I have a short story that I started in the middle of 2020, submitted to Overland Literary Journal a year later and a year after that it was published in their issue 245, as shown here by my daughter, Margaux. It was started as I began to see a psychologist for the first time. The pandemic and lockdown in Victoria brought to the surface some of the trauma I’d long repressed and couldn’t paper over any longer. My family’s experiences of the Vietnam war, the experience of fleeing family and country, the experience of resettling into a new country with all that recent trauma upon us.
The psychologist gave me some tools, and I invented some of my own (including keeping a ‘cringe list’ in my phone notes of all the things that I felt embarrassed or ashamed of that kept coming back to thwart me), that helped me shift a few things around. Something that came up from those sessions was how important art had been for grounding me in the past. I began to think about getting back into painting. In January 2021 I got a studio again after a ten-year break.
I recently finished the painting below on the left, called ‘A milestone on the way to the grave’, which I’d read somewhere that Dylan Thomas had said about writing poems. I think about it often, how each painting or story finished is an entry into my personal, mortal register.

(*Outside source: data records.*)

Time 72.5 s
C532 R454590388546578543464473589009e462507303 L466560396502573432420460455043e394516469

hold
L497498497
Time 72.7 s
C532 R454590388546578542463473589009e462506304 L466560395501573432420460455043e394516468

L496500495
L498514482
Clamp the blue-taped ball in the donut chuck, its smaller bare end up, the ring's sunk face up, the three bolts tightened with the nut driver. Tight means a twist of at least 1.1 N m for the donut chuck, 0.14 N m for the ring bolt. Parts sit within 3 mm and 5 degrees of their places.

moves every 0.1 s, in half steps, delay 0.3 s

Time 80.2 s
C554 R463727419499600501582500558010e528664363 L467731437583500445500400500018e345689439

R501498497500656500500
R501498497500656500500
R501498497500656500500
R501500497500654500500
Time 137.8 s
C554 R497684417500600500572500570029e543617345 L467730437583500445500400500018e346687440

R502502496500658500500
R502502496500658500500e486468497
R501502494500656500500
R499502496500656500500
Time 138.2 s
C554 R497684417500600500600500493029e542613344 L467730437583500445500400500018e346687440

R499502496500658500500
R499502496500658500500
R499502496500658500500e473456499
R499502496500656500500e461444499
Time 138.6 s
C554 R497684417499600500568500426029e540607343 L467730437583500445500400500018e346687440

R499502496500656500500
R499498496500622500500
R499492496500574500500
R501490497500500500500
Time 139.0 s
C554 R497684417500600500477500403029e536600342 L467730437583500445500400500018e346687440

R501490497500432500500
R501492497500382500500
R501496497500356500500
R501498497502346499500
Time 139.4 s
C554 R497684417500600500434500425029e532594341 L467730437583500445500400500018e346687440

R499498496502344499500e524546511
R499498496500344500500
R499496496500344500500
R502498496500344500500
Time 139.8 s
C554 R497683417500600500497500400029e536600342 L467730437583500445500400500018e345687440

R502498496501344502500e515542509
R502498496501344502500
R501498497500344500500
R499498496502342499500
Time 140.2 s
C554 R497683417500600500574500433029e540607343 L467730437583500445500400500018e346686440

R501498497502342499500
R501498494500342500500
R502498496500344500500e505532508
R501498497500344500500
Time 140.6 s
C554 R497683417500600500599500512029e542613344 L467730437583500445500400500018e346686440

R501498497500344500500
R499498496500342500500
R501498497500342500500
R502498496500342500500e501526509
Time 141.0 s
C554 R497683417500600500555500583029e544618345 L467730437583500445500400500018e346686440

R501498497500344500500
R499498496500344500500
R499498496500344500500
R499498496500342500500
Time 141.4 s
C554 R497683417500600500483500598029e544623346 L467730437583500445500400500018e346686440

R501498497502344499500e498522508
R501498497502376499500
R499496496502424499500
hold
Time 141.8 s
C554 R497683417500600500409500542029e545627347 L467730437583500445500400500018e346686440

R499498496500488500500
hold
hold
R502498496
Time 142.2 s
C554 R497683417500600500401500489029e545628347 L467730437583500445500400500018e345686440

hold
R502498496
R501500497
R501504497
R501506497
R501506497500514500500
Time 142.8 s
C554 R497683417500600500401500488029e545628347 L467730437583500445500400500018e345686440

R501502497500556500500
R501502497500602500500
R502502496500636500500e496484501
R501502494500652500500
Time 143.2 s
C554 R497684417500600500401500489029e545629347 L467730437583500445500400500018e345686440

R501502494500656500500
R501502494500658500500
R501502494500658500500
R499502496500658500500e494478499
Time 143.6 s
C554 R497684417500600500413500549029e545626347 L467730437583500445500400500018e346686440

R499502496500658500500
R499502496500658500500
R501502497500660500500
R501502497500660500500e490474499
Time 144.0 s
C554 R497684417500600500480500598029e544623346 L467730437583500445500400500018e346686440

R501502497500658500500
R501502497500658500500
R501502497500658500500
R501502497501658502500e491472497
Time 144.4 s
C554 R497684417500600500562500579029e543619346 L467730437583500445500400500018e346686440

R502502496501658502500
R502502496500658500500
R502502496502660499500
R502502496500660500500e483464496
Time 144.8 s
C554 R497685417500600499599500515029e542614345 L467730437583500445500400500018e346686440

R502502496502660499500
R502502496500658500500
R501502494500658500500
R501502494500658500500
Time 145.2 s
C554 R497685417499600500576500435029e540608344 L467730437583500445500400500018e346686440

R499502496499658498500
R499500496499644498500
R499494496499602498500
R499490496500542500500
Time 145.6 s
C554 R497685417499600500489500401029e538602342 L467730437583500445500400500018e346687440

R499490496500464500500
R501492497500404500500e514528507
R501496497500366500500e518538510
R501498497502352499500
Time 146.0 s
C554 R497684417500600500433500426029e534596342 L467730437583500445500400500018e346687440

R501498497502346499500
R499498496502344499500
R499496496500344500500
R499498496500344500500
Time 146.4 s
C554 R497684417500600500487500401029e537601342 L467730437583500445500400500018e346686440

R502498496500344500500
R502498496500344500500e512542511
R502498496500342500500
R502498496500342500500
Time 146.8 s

But can you go back to the milestone and move it? The Argentine writer Jorge Luis Borges had no issue with returning to stories that had already been published and revising or rewriting them. This is of course a very Borgesian thing to do. Artists, too, often riff on the same ideas or themes, sometimes for years.
The painting above on the right was done twenty years ago, after I’d moved from Perth to Melbourne. They are both an attempt to celebrate my love of writing and painting. The idea is the same but the execution is different. We revise ourselves all the time, our health and wellbeing; we reinvent ourselves as different parts of us change, are resolved, or let go.
I’ve never wanted to give up painting or writing for the other, unlike surrealist painter James Gleeson, who chose art over writing when he was confronted with the same conundrum as a young man. Back when I was young and blissfully on the dole, I could make painting and writing co-exist equally in my day, but that’s harder to do when you have a family to feed. Hopefully I can find that sweet spot again, go back to the marker and shift it, albeit a little closer to the grave.